O PT prevê ter, neste ano, 19 candidatos próprios a prefeito nas 26 capitais. Nas eleições passadas foram 17. E só anunciou nas demais capitais, até o momento, apoio a candidatos do PCdoB (Rio), PDT (São Luís e Cuiabá) e PSB (Salvador) -os dois primeiros partidos foram contrários ao impeachment e o terceiro se dividiu. Parceiros de 2012, como o PR, PRB e PMDB ainda não aparecem na lista de apoio nas capitais e, cada um deles, receberá até o momento, apenas um apoio nas 127 cidades com mais de 150.000 eleitores -nestes locais o PT terá 79 candidatos próprios até o momento. No Rio, onde PT costumava apoiar a candidatura do PMDB, os petistas anunciaram que não vão compor a chapa de Pedro Paulo, o peemedebista escolhido pelo atual prefeito, e apoiarão a campanha da deputada federal Jandira Feghali (PCdoB), uma das maiores defensoras de Rousseff na Câmara.
Teste de fogo

As campanhas municipais deste ano serão as mais difíceis para o PT e um termômetro da atual importância do partido no cenário nacional depois do impeachment. Diante do desgaste à imagem da legenda promovido pelo afastamento de Rousseff, pela crise econômica e pela Lava Jato , muitos nomes fortes nos municípios se desfiliaram. Levantamento feito pelo jornal Folha de S.Paulo no ano passado, antes do afastamento temporário da presidenta, apontou que 11% dos prefeitos da sigla eleitos em 2012 haviam deixado o partido – 69 dos 619. A diminuição de seus quadros nos municípios pode prejudicar os planos de Lula de se tornar presidente novamente em 2018. As gestões municipais costumam funcionar como as principais vitrines dos partidos, já que as ações das prefeituras têm um impacto direto na vida dos cidadãos.

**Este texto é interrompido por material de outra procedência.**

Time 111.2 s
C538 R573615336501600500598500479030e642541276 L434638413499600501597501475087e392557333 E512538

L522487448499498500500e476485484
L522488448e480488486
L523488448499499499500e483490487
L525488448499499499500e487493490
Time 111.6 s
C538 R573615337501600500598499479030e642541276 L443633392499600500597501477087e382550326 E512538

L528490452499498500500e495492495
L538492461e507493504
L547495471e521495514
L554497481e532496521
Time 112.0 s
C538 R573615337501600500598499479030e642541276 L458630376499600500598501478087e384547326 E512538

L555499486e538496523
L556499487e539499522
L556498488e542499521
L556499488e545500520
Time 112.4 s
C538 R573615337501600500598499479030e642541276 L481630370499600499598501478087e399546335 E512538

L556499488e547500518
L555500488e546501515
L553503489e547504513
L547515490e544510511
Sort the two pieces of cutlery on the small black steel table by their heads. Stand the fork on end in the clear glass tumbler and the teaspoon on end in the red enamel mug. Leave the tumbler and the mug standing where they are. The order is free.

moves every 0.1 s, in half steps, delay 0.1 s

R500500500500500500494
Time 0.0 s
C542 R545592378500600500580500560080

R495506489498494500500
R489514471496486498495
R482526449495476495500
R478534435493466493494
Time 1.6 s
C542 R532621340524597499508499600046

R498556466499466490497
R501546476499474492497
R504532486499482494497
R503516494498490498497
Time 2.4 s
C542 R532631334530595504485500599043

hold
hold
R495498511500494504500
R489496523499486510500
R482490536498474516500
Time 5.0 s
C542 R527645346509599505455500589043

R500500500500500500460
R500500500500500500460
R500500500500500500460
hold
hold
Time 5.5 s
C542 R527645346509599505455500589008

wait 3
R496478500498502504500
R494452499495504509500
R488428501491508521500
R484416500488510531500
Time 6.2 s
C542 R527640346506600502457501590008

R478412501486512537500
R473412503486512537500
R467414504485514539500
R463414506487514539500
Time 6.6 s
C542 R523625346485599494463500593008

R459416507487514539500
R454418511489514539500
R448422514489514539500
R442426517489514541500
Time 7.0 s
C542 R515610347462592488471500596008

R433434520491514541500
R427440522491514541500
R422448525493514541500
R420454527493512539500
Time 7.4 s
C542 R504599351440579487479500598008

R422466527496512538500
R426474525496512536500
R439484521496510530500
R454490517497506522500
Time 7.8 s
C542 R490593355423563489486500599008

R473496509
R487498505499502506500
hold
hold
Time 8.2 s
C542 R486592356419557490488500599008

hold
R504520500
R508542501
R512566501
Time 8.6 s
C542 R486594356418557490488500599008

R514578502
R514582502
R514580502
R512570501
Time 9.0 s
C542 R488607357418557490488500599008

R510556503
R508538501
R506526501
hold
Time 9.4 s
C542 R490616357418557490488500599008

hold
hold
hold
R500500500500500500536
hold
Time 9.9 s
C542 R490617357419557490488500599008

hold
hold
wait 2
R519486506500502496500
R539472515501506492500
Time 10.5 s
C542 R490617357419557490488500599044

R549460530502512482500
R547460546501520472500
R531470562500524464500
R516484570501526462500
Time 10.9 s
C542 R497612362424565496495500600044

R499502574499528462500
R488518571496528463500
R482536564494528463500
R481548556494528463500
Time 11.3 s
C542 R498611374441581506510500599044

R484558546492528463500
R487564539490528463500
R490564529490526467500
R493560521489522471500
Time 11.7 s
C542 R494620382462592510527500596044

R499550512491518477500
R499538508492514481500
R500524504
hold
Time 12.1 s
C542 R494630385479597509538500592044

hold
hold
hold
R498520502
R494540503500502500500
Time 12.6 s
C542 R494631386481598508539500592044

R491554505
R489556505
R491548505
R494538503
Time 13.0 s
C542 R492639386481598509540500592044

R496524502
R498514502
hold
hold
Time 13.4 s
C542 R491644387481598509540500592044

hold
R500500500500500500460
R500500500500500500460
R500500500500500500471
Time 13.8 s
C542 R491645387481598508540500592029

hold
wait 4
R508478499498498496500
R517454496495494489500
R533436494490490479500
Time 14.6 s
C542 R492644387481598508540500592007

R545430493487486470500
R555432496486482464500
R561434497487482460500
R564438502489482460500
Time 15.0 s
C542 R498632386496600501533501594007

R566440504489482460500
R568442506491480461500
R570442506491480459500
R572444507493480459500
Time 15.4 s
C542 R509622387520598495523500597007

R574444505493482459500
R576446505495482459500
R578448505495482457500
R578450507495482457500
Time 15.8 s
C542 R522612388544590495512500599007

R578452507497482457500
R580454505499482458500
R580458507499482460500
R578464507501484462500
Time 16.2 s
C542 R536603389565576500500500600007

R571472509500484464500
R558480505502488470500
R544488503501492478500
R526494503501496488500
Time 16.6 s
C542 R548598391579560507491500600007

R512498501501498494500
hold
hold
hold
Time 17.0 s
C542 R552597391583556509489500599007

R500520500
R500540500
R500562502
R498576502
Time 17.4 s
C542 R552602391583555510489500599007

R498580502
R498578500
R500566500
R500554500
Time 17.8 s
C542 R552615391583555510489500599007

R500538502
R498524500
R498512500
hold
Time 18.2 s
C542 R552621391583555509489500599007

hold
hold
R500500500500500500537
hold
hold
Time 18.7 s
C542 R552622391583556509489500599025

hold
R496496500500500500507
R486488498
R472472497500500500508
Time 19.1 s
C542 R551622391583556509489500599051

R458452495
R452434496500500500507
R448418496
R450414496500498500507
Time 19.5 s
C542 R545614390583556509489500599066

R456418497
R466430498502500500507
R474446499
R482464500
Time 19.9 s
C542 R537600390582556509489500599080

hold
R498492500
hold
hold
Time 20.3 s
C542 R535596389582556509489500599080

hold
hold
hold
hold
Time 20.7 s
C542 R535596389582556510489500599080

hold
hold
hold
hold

O PT já antecipa problemas em seu principal município: São Paulo. O prefeito da sigla, Fernando Haddad, aparece em terceiro lugar na disputa eleitoral, segundo a última pesquisa Datafolha divulgada nesta sexta. O levantamento mostra que ele perdeu apoio principalmente entre os mais pobres, principais sustentadores do Partido dos Trabalhadores.